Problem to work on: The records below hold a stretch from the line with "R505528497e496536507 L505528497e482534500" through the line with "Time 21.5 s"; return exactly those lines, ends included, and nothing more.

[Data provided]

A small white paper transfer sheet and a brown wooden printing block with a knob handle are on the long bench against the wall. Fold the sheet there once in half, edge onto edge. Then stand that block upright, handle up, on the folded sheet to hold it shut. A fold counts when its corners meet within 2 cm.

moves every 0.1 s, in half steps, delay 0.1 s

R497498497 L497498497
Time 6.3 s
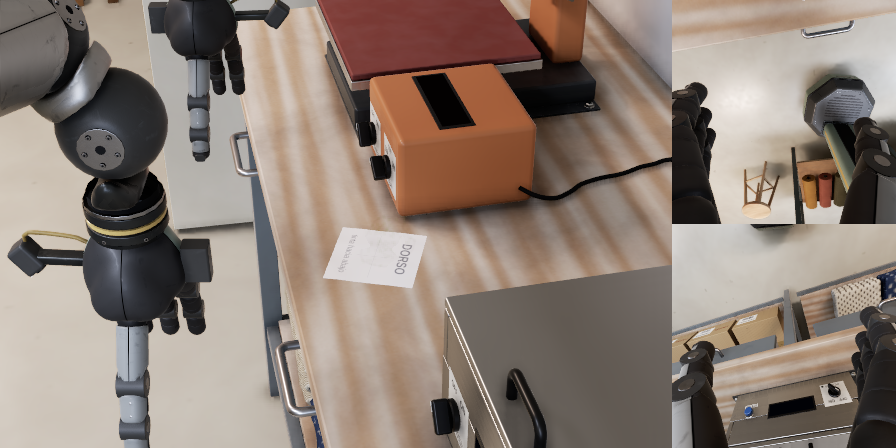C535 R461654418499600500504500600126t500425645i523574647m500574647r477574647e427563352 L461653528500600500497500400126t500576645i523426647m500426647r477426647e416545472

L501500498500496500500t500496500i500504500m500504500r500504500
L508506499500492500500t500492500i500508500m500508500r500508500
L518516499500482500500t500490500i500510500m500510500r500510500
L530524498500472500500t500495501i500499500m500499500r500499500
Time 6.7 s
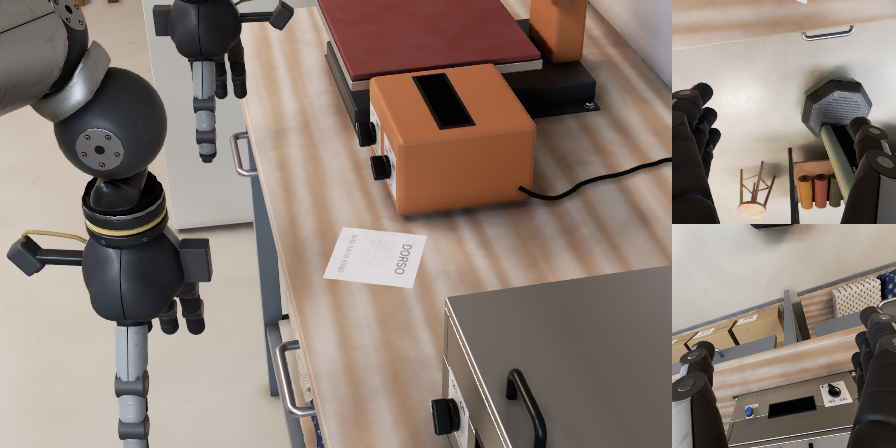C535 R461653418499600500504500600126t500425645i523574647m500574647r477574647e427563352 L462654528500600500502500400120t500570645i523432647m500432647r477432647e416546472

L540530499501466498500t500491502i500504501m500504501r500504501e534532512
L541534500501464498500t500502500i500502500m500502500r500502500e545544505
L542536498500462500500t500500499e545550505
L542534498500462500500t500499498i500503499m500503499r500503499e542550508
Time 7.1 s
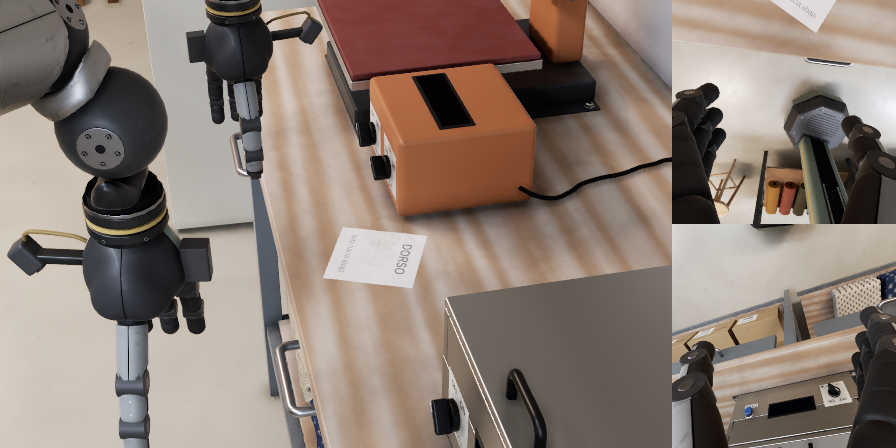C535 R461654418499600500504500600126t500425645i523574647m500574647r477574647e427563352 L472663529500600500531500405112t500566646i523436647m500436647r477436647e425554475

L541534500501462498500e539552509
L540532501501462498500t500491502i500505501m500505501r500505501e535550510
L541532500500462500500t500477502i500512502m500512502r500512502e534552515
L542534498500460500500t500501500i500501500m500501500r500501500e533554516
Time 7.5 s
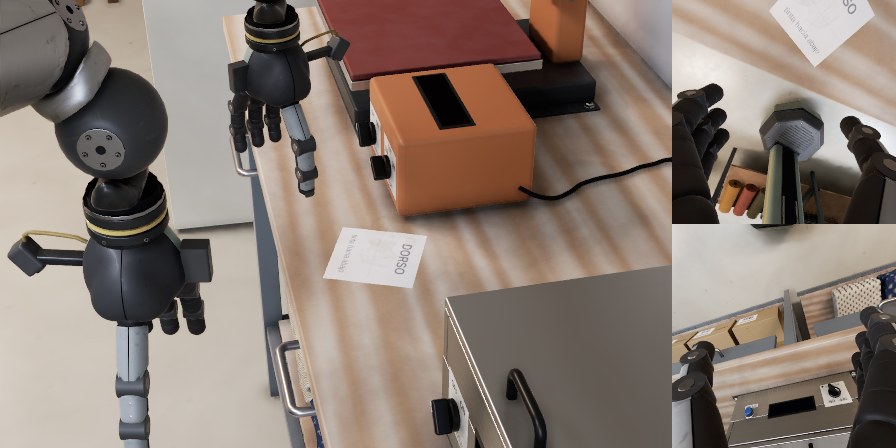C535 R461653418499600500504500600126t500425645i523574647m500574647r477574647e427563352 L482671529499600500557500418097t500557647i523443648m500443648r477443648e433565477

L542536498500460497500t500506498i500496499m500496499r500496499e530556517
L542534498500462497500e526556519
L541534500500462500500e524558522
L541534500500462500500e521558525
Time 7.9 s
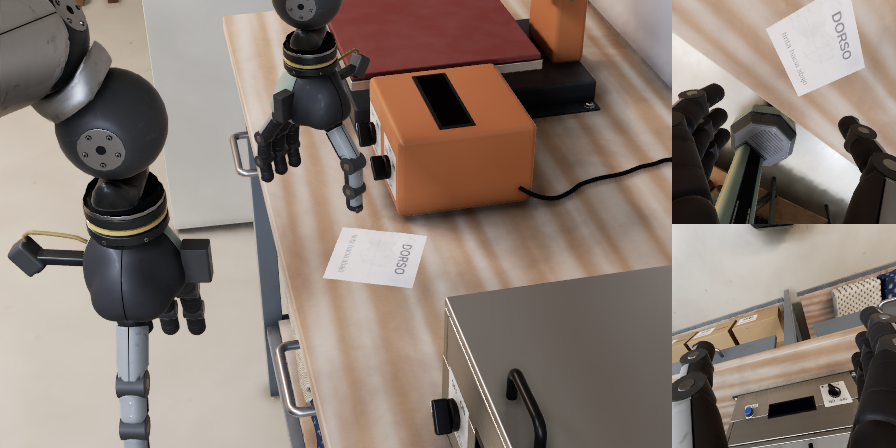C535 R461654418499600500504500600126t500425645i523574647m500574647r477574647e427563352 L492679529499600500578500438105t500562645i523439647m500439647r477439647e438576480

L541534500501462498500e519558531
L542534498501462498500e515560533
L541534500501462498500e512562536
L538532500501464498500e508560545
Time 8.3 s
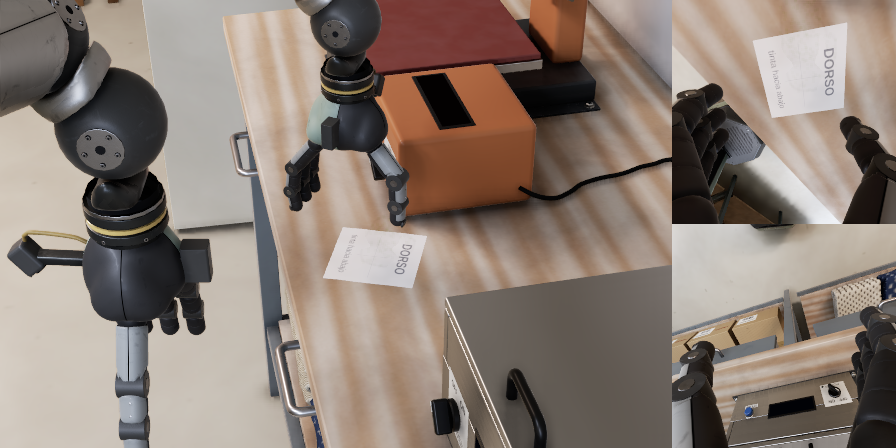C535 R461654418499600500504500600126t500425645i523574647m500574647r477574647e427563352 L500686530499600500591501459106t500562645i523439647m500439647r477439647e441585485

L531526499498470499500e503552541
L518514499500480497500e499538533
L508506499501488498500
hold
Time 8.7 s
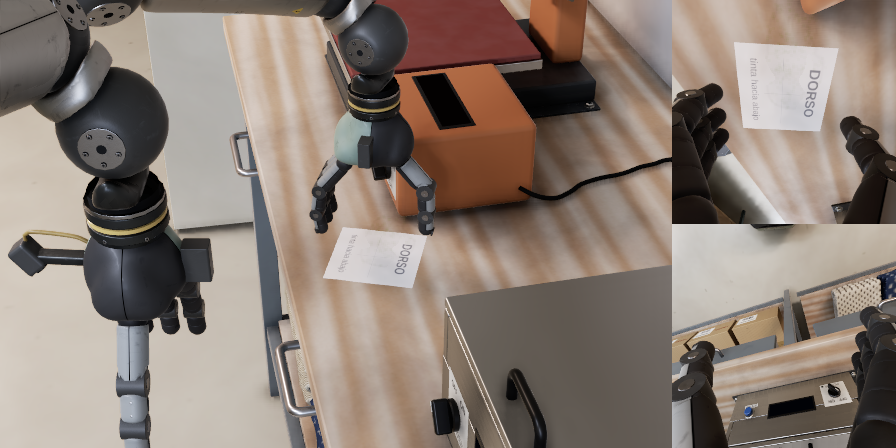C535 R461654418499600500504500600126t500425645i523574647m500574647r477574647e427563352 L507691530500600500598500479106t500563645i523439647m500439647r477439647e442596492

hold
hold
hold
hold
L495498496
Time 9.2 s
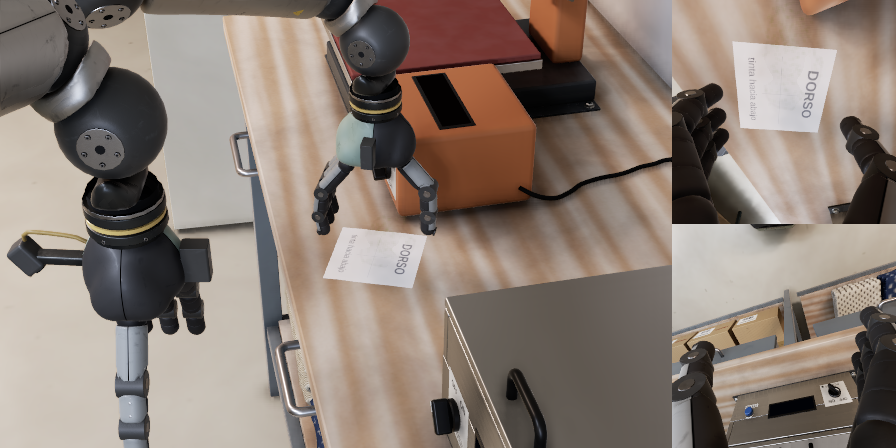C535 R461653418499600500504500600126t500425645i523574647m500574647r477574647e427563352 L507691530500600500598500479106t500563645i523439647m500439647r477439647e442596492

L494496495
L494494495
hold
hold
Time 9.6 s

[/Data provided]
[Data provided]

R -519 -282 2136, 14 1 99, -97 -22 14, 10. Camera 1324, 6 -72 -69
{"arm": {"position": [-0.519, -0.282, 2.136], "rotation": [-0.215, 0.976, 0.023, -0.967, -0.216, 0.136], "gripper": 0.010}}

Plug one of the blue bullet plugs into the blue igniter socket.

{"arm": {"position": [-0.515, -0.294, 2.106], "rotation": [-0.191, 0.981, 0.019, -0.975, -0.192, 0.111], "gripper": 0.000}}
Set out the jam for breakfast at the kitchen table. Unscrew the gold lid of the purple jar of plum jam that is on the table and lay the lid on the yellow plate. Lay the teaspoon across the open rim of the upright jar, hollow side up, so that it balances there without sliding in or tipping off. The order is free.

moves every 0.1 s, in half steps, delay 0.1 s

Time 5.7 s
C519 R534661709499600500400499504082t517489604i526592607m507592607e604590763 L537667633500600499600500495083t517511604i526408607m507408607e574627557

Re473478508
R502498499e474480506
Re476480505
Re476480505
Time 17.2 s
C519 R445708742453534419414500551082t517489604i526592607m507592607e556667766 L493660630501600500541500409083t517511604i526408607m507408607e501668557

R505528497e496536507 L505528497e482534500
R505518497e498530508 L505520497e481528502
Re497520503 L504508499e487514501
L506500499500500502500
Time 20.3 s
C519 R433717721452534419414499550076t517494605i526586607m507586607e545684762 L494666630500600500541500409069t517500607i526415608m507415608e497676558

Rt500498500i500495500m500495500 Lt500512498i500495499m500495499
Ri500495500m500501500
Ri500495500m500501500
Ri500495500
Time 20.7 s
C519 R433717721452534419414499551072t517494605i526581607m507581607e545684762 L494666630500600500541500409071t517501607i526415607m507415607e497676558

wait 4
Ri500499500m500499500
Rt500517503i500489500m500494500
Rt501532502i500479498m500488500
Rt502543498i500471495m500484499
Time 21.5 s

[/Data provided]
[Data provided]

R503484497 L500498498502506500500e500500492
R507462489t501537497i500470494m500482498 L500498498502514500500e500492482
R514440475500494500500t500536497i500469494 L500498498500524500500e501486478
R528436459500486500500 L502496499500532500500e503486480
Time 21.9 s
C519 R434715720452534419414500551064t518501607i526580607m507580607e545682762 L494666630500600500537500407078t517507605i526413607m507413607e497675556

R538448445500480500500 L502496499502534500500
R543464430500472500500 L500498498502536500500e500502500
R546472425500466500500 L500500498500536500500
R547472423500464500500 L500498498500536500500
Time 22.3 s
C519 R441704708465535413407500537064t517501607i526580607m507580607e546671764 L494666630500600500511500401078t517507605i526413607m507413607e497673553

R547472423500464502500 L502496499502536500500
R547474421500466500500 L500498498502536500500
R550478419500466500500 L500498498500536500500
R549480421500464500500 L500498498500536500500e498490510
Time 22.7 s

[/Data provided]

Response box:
R505528497e496536507 L505528497e482534500
R505518497e498530508 L505520497e481528502
Re497520503 L504508499e487514501
L506500499500500502500
Time 20.3 s
C519 R433717721452534419414499550076t517494605i526586607m507586607e545684762 L494666630500600500541500409069t517500607i526415608m507415608e497676558

Rt500498500i500495500m500495500 Lt500512498i500495499m500495499
Ri500495500m500501500
Ri500495500m500501500
Ri500495500
Time 20.7 s
C519 R433717721452534419414499551072t517494605i526581607m507581607e545684762 L494666630500600500541500409071t517501607i526415607m507415607e497676558

wait 4
Ri500499500m500499500
Rt500517503i500489500m500494500
Rt501532502i500479498m500488500
Rt502543498i500471495m500484499
Time 21.5 s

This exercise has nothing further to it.